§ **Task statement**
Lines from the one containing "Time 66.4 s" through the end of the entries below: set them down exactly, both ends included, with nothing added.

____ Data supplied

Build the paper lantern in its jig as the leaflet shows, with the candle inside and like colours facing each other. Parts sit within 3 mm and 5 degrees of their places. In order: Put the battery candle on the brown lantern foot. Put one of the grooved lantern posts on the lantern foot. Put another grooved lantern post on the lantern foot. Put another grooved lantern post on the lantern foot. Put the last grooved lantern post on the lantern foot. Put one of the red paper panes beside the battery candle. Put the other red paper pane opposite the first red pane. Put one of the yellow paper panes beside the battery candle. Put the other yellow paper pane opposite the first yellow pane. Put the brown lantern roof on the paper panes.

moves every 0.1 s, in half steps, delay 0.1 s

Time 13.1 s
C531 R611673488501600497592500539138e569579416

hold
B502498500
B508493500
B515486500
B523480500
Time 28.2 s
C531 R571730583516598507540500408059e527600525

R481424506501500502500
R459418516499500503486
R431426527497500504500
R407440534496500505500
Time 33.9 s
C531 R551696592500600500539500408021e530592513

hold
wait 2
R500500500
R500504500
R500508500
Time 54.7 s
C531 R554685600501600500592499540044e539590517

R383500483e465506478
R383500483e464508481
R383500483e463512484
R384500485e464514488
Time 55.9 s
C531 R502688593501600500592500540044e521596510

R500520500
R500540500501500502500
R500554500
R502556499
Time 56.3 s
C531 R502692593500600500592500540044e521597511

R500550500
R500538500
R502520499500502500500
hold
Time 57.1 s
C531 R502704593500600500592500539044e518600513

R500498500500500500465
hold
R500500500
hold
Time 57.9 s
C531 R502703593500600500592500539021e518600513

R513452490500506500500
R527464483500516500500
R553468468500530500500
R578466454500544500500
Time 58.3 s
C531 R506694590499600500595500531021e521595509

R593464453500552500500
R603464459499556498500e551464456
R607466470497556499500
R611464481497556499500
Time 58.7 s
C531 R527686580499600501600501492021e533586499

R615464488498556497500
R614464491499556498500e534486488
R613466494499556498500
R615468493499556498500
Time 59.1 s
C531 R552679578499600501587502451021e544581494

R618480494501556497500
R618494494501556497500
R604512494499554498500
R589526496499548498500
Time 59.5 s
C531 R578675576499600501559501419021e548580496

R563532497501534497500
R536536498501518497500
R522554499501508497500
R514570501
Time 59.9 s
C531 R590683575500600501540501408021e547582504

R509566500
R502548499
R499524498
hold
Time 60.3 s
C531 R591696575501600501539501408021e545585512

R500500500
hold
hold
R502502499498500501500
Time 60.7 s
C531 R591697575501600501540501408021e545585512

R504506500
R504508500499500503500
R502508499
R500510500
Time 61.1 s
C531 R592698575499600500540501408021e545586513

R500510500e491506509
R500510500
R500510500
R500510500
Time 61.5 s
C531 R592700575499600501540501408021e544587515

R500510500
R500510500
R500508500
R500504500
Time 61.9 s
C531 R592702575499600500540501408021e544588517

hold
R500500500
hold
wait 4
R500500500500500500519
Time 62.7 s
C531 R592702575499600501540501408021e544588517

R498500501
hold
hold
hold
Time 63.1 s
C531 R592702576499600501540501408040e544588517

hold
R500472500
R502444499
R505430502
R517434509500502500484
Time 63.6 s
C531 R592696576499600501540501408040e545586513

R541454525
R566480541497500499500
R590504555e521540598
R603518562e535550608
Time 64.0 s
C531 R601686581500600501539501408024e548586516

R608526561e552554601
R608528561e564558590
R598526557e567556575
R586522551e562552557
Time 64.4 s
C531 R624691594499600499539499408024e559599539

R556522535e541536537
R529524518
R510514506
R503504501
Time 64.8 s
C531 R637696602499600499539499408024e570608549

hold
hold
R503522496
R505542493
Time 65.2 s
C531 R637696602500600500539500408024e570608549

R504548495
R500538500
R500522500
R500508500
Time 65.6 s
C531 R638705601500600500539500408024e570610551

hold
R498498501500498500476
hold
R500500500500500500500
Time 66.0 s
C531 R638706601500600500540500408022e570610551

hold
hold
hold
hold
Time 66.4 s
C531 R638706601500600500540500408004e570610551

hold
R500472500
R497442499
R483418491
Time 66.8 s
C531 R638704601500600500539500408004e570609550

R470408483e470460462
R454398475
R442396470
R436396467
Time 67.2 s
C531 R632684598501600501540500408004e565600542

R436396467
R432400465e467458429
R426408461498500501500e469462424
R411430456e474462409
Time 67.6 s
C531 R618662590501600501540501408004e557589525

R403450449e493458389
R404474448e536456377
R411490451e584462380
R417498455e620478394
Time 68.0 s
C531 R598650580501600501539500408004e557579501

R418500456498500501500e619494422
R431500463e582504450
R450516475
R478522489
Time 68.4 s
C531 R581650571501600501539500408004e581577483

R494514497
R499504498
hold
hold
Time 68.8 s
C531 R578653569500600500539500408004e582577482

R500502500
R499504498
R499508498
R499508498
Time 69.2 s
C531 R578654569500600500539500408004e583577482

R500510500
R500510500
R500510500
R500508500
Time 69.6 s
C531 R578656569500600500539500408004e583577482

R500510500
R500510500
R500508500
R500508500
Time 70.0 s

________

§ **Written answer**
Time 66.4 s
C531 R638706601500600500540500408004e570610551

hold
R500472500
R497442499
R483418491
Time 66.8 s
C531 R638704601500600500539500408004e570609550

R470408483e470460462
R454398475
R442396470
R436396467
Time 67.2 s
C531 R632684598501600501540500408004e565600542

R436396467
R432400465e467458429
R426408461498500501500e469462424
R411430456e474462409
Time 67.6 s
C531 R618662590501600501540501408004e557589525

R403450449e493458389
R404474448e536456377
R411490451e584462380
R417498455e620478394
Time 68.0 s
C531 R598650580501600501539500408004e557579501

R418500456498500501500e619494422
R431500463e582504450
R450516475
R478522489
Time 68.4 s
C531 R581650571501600501539500408004e581577483

R494514497
R499504498
hold
hold
Time 68.8 s
C531 R578653569500600500539500408004e582577482

R500502500
R499504498
R499508498
R499508498
Time 69.2 s
C531 R578654569500600500539500408004e583577482

R500510500
R500510500
R500510500
R500508500
Time 69.6 s
C531 R578656569500600500539500408004e583577482

R500510500
R500510500
R500508500
R500508500
Time 70.0 s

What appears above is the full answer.